Heni panci : “ Menurut Kyai, bagaimana keadaan disekitar makam kramat ini ?”
Nyai : “ Kalau dilihat dan diperhatikan sepertinya tempat ini bersih, terawat, dan katanya sih pengunjungnya banyak. Tetapi, sayang Mas tempatnya jauh dan sulit dijangkau. Kaki saya sampai lecet nih, sedikit.”
Heni panci : “ Maaf, Kyai. Maksud saya bukan itu Kyai. Maksud saya bagaimana keadaan disini bila dilihat dari mata batin Kyai.”
Nyai : “ Oh itu, ngomong dong dari tadi. Jadi saya gak usah banyak ngomong. Baiklah, kalau dilihat dan dirasakan dari mata batin saya sepertinya tempat ini banyak sekali hantunya. Sepertinya hantunya menyebar dimana – mana. tetapi Mas, pusat kekuatan mistis terbesar terdapat dikuburan ini. Tempat ini juga merupakan tempat yang strategis untuk para hantu cangkruk bersama.”
Tarmo : “ Lho Kyai, hantu bisa cangkru’an juga ya ?”
Nyai : “ Oh jangan salah Mas. Sebenarnya paling suka cangkru’an itu adalah hantu karena mereka tidak punya kerjaan lain selain cangkru’an. Bisa mirip tante – tante genit gitu lho.”
Heni panci : “ Ah Kyai bisa aja.
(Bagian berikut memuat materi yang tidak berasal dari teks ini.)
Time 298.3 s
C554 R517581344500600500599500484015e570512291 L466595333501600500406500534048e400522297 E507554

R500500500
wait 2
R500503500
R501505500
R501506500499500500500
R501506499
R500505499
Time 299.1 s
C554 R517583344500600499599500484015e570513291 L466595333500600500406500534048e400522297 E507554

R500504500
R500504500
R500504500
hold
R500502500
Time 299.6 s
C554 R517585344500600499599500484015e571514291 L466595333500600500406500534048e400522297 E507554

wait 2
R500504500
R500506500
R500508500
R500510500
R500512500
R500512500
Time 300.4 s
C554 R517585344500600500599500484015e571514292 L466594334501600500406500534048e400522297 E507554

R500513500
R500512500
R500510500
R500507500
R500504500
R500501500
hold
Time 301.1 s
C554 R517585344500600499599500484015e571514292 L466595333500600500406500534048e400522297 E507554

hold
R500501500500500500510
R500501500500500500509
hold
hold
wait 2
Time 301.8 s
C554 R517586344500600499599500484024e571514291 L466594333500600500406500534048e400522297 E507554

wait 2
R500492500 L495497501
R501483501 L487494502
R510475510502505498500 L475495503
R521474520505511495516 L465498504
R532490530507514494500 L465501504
Baik Mas Tarmo, bagaimana apakah anda sudah siap ?”
Tarmo : “ Saya sudah siap dari tadi Mas.”
Heni panci : “ Baik Mas Tarmo. Kami akan meninggalkan anda disini selama 2 jam, jika anda berhasil anda akan mendapatkan hadiah dari kami. Tetapi jika anda menyerah, maka anda cukup bisa melambaikan tangan kepada kami, maka kru kami akan segera membantu anda. Tetapi, jika anda menyerah maka anda tidak akan mendapatkan hadiah.”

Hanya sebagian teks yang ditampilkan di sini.